Acomodada en el asiento trasero de lo que le parecía un taxi nuevo, Laurie se descubrió contando en silencio los números de las calles, mientras Jack y ella iban hacia el norte, en dirección a Central Park West. Pasaron ante el Museo de Historia Natural y la calle Ochenta y seis, y su nerviosismo experimentó otro arrebato. Laurie notó que su pulso se aceleraba a causa de dicho nerviosismo. Aunque Jack iba sentado a su lado, dándole una charla sobre cómo Lou y él habían confirmado los descubrimientos de la autopsia de la víctima de los disparos, no podía concentrarse en lo que le estaba diciendo. Estaba demasiado ansiosa por ver a J. J. Dejó que Jack continuara divagando, pues no parecía importarle que ella hubiera dejado de hacerle observaciones durante los últimos dos kilómetros.
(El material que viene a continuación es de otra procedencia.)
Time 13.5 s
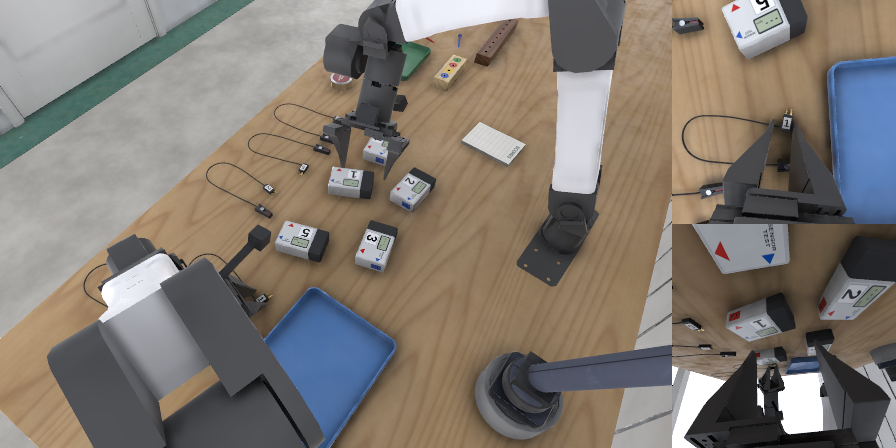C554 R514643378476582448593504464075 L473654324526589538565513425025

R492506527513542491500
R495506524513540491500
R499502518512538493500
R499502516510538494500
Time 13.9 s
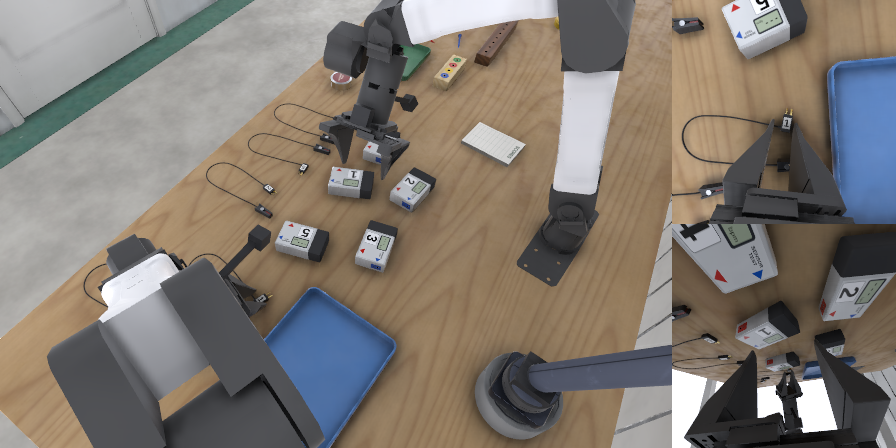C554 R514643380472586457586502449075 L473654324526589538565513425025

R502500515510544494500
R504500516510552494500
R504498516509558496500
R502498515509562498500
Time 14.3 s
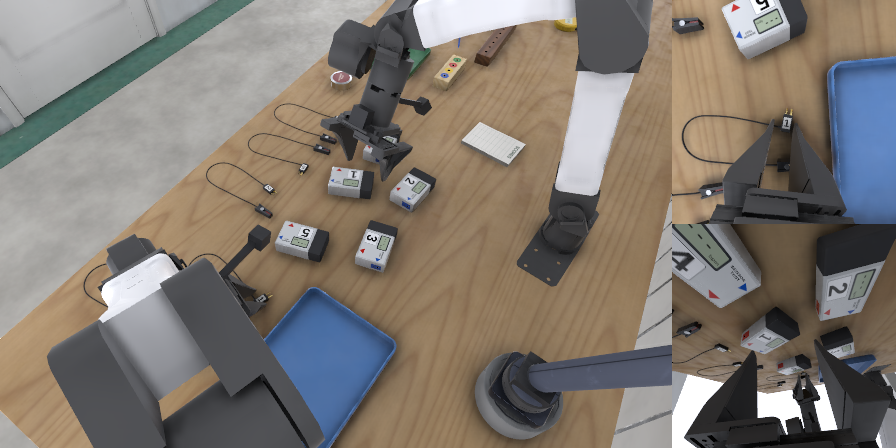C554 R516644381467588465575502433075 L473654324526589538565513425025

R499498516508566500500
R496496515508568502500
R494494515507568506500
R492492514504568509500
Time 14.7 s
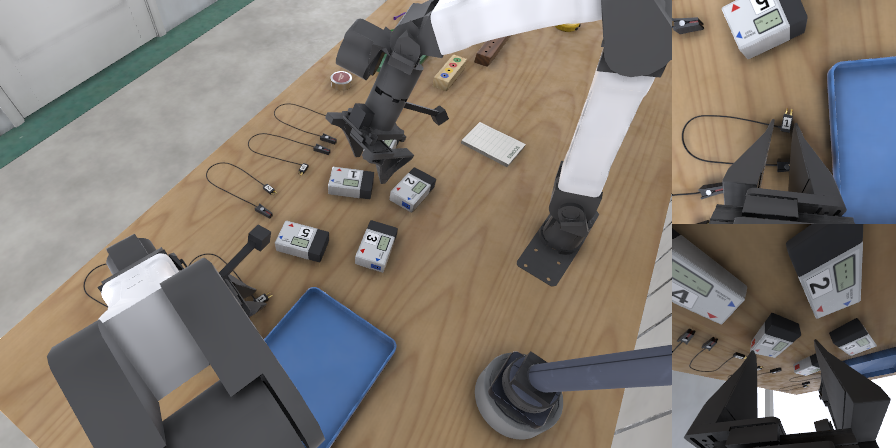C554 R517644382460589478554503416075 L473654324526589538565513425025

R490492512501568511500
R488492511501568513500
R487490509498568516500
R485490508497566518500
—¿Me puede repetir el número de la calle Ciento seis? —preguntó el conductor.

Laurie recitó el número, interrumpiendo a Jack en mitad de una frase.

—¿Me estás escuchando? —preguntó Jack, mientras Laurie se inclinaba hacia delante para mirar a través de la mampara de plástico y el parabrisas, a medida que se aproximaban a la calle. No fue hasta que el taxi giró a la izquierda cuando se calmó—. ¿Me has oído? —insistió Jack.

—No —admitió Laurie. A su derecha se encontraba el pequeño parque recreativo que Jack había renovado diez años antes, añadiendo luces a la pista de baloncesto, donde en aquel momento se estaba jugando un partido. También había renovado la sección infantil y añadido toboganes, columpios y un cercado grande con arena.

—Te he preguntado si me estabas escuchando.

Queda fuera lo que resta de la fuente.